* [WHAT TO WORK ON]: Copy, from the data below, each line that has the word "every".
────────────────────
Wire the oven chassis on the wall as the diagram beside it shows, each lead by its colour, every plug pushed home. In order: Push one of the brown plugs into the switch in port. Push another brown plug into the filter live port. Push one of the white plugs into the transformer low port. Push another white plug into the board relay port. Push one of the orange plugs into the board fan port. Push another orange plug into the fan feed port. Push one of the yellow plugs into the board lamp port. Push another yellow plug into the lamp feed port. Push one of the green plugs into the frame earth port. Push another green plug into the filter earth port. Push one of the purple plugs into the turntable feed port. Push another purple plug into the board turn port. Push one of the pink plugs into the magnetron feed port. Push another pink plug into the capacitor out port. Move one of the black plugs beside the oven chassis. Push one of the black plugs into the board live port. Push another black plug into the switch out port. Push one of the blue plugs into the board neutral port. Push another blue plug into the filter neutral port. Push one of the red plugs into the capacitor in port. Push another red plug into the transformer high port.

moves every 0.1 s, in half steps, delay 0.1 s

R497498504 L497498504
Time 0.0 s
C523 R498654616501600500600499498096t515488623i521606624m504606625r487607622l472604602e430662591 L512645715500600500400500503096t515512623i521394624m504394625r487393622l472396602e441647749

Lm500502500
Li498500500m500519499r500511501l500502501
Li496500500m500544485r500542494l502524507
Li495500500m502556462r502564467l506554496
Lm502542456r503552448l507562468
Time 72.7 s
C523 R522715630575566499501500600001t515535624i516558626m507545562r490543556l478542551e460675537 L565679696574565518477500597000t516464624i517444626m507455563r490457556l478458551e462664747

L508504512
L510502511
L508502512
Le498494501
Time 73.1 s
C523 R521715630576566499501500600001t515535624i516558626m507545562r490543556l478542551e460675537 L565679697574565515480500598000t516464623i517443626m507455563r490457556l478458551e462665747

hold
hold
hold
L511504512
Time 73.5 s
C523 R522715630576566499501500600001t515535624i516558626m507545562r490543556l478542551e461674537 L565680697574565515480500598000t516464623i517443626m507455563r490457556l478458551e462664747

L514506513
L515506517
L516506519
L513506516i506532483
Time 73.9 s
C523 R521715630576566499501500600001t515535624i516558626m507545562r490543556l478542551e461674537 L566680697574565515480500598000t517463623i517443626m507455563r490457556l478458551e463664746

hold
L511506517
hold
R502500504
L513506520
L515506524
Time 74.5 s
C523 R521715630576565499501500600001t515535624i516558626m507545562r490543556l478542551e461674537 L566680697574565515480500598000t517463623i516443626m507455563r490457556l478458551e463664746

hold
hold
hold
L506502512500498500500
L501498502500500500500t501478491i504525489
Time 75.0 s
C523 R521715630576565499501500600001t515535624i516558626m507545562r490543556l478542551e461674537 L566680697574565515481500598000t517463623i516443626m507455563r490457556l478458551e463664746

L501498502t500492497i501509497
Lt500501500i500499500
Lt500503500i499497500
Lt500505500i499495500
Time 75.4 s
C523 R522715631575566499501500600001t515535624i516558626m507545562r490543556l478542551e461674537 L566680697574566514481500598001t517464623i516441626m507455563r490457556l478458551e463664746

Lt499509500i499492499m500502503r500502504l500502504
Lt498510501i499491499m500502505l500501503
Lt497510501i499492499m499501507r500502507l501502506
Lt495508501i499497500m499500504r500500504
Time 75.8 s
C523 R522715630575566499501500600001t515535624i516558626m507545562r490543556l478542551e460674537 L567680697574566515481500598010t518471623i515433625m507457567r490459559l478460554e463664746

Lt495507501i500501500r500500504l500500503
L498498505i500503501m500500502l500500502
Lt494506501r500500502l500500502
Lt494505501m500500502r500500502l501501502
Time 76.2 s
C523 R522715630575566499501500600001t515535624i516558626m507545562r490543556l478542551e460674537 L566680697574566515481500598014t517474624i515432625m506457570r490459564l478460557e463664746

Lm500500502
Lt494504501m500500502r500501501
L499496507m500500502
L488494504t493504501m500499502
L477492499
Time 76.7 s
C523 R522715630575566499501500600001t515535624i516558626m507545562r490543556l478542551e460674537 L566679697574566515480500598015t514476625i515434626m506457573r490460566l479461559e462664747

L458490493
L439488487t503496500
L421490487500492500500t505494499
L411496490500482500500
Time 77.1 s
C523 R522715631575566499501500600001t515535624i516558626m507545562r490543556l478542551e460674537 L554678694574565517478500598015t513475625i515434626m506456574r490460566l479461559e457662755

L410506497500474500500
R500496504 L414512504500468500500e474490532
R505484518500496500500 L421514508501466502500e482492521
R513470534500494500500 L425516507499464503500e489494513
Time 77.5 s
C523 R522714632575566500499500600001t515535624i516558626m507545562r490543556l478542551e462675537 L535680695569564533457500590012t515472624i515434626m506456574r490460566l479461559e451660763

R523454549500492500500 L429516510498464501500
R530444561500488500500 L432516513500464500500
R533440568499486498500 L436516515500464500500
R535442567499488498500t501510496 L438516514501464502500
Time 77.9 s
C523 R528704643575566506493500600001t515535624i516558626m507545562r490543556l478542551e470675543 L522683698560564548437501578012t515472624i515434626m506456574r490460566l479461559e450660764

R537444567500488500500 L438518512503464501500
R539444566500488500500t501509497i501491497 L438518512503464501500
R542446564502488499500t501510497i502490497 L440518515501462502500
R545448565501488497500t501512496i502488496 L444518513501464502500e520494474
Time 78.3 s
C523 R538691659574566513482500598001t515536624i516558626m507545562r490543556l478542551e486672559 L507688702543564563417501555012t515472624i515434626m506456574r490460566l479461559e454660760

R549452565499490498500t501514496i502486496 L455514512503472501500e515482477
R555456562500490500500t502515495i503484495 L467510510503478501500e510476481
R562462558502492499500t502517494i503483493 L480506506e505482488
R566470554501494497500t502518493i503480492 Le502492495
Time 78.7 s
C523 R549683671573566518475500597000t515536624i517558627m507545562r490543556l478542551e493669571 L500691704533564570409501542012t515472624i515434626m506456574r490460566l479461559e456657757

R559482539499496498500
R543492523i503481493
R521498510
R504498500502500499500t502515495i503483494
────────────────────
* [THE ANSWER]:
Wire the oven chassis on the wall as the diagram beside it shows, each lead by its colour, every plug pushed home. In order: Push one of the brown plugs into the switch in port. Push another brown plug into the filter live port. Push one of the white plugs into the transformer low port. Push another white plug into the board relay port. Push one of the orange plugs into the board fan port. Push another orange plug into the fan feed port. Push one of the yellow plugs into the board lamp port. Push another yellow plug into the lamp feed port. Push one of the green plugs into the frame earth port. Push another green plug into the filter earth port. Push one of the purple plugs into the turntable feed port. Push another purple plug into the board turn port. Push one of the pink plugs into the magnetron feed port. Push another pink plug into the capacitor out port. Move one of the black plugs beside the oven chassis. Push one of the black plugs into the board live port. Push another black plug into the switch out port. Push one of the blue plugs into the board neutral port. Push another blue plug into the filter neutral port. Push one of the red plugs into the capacitor in port. Push another red plug into the transformer high port.
moves every 0.1 s, in half steps, delay 0.1 s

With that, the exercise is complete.